The insinuation that the BBC is doing Israel’s bidding, even that the Zionists control our media, has reached its nadir in respectable left-wing discussion boards, where some have pointed out that ‘Thompson’s wife is a Zionist’, thus making him unfit to control the BBC (3). In fact, it is not known whether Thompson’s wife, Jane Blumberg, is a Zionist, but she is certainly a Jew. Maybe all public officials should be quizzed in future: are you now, or have you ever been, acquainted with people of Jewish extraction?

One reason why these conspiracy theories have spread like wildfire is because the BBC’s decision does seem irrational. That is because it is motivated, not by clear-cut political considerations, or conspiracies, but by extreme nervousness at the heart of the corporation.

The decision not to air the Gaza appeal has less to do with the Middle East than with Jonathan Ross – the funnyman presenter whose tasteless phone-sex joke made the BBC the butt of respectable, elite ridicule over the past three months. As one perceptive account notes, there has been a ‘climate of timidity’ at the BBC following the Ross affair, giving rise to ‘a risk-averse culture [and] a worse paralysis than in the wake of the Hutton report’ – the independent inquiry of 2005 which found the BBC had behaved dishonourably in its coverage of the New Labour government and the Iraq War (4). Post-Hutton and post-Ross, a ‘gibbering nervousness’ has ‘gripped the BBC’ and this was unquestionably a ‘variable in the decision to reject the aid appeal for Gaza’ (5).

So the BBC has demonstrated once again that it lacks a backbone. Desperate to avoid offending anyone ever again, the BBC now seems to be governed by the precautionary principle: ‘If in doubt, don’t air it.’ Yet just because the BBC has acted foolishly, that doesn’t mean the vast array of government officials, religious representatives, media workers and celebrities that has lined up against it are worthy of our support. Their campaign is underpinned by the pernicious idea of the White Journalist’s Burden, a super-version of the ‘journalism of attachment’, where the BBC and other reporters are explicitly goaded to ditch their outdated commitment to objectivity and embrace their role as the spearheads of international action on the side of right against wrong. If the BBC is motivated by a ‘culture of timidity’, then too many of its critics are motivated by an arrogant view of themselves as warriors in an end-of-days stand-off between Good and Evil.

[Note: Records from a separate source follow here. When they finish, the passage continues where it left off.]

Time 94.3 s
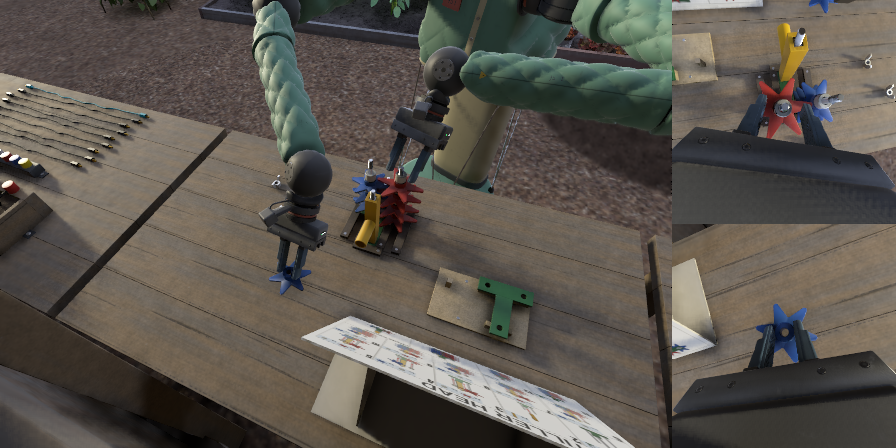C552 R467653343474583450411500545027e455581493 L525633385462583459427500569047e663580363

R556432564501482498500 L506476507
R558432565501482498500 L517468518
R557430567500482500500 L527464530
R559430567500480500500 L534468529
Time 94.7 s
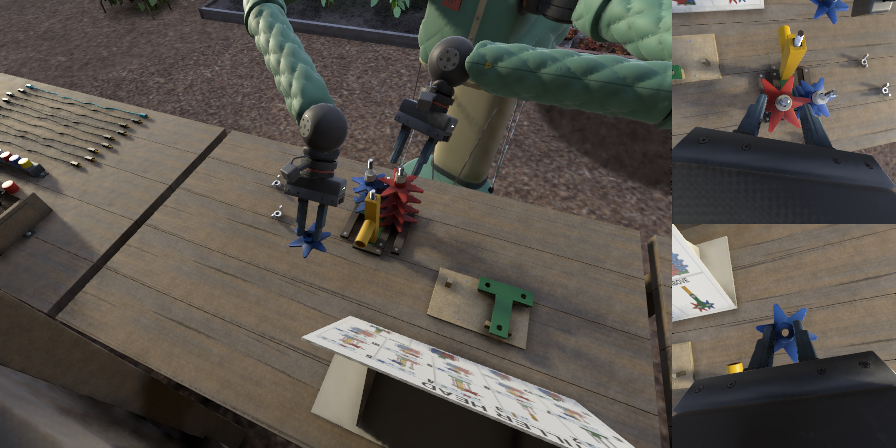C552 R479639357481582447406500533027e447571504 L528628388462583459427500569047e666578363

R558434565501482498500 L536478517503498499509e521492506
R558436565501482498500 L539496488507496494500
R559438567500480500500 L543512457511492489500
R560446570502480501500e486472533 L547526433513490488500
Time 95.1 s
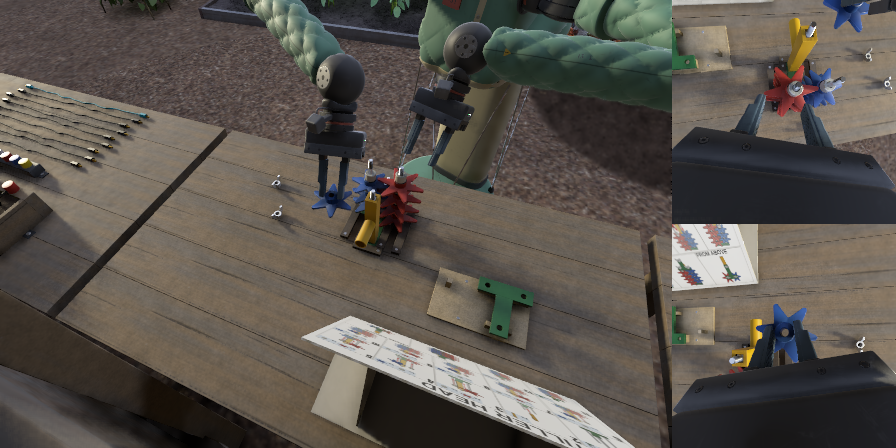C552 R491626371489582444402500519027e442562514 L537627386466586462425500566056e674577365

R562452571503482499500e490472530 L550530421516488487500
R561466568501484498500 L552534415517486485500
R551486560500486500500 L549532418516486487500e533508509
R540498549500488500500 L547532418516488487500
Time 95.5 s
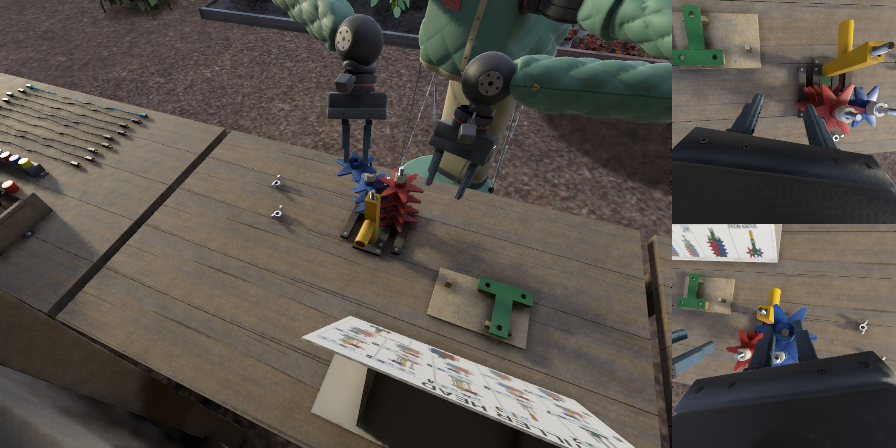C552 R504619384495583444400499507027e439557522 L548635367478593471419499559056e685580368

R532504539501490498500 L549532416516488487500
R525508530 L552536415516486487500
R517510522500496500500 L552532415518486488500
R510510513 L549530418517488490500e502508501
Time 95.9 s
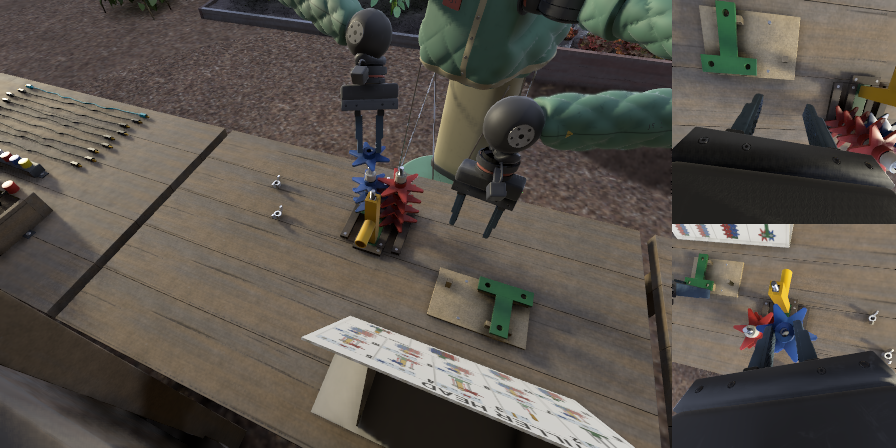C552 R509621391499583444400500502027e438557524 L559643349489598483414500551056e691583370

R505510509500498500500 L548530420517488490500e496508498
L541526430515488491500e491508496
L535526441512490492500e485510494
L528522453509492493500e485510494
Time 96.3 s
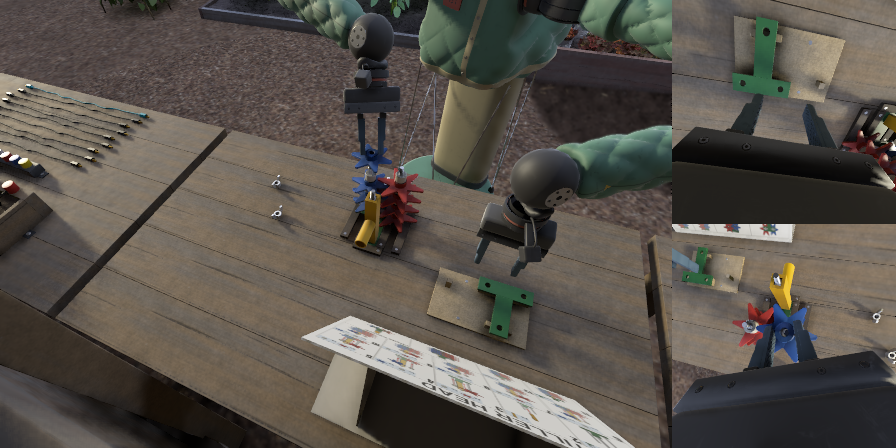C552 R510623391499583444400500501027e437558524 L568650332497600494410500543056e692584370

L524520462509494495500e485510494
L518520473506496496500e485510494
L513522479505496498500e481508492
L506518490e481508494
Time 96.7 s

The extraordinarily consensual, one might even say conformist, arguments against the BBC confirm that ‘impartiality’ and ‘objectivity’ have been transformed into dirty words. Once the linchpins of news journalism, the working creeds to which every reporter paid lip service (even if they failed to live up to them in practice), impartiality and objectivity are now seen as little more than a cover for the nefarious interests of ‘the powerful’. The BBC’s claims to impartiality have been attacked, not on the basis that its Gaza appeal decision was motivated by confusion and not principled impartiality, but on the basis that impartiality itself is an untenable, undesirable and increasingly unjustifiable position for news reporters to take.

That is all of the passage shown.